Current LLMs [2][3][4] often use similar tokenizer and model architecture i.e. RoPE for position embedding, RMSNorm for normalization, etc, with minimal ablation studies on tokenizer effects.

Key Contributions:

  1. We provide the largest velidated (800B) pretrain dataset on our target language, ensuring high data quality and relevance.
  2. We open-source an effective processing pipeline for the pretrain data: similar line deduplication and heuristic rules for data filtering.
  3. We demonstrate pretrain on a non-English dominated corpus can achieve comparable performance and cross-lingual generalization. This encourages the development of non-English corpora, promoting greater inclusivity and attention to diverse linguistic resources.

Question1

  1. CT-LLM performs competitively to industrial SOTA LLMs, e.g. Gemma. On target language benchmarks (CMMLU and C-Eval), CT-LLM achieves around +5% better performance than Gemma-2b and Phi-2. On the MMLU English benchmark, CT-LLM performs +12% better than TinyLLama, with only a -4% performance gap compared to the English-centric Gemma-2b.

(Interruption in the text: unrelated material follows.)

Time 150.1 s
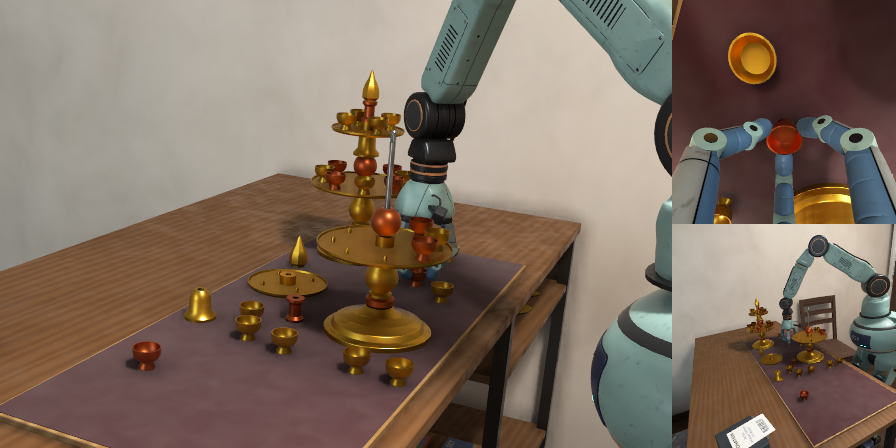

The performances gaps are largely due to the complex engineering and private data curation used by industrial models to boost specific downstream tasks. Our goal is to investigate our primary research problem, so we have not focused extensively on domain-specific data curation. Similar to another transparent LLM, OLMo [5], which also lags behind industrial models like LLama and Pythia, our focus is on providing valuable scientific insights rather than solely competing on performance metrics.

Question2:

In our scenario, code can be seen as low-resource data. Despite having only 7.91% of pretraining data dedicated to code, we achieve equal performance with Gemma-2b on humaneval.

Reference (Arxiv ID)

[1] 2405.19327

[2] 2309.16609

[3] 2309.10305

[4] 2307.09288

[5] 2402.00838

评论

Thank you for the response. I would like to keep my score.

最终决定

The reviewers agreed that this paper provides several valuable contributions:

  • A high-quality and extensive Chinese corpus (800B).
  • A data processing pipeline for filtering pretraining data.
  • A benchmark for evaluating Chinese hard cases (CHC-Bench).
  • New insights into political bias. However, some concerns were raised regarding the limited novelty of the model architecture and the relatively small size of the model. Despite these concerns, the paper's contributions—particularly the datasets, tools, and findings—are significant enough to be ready for publication.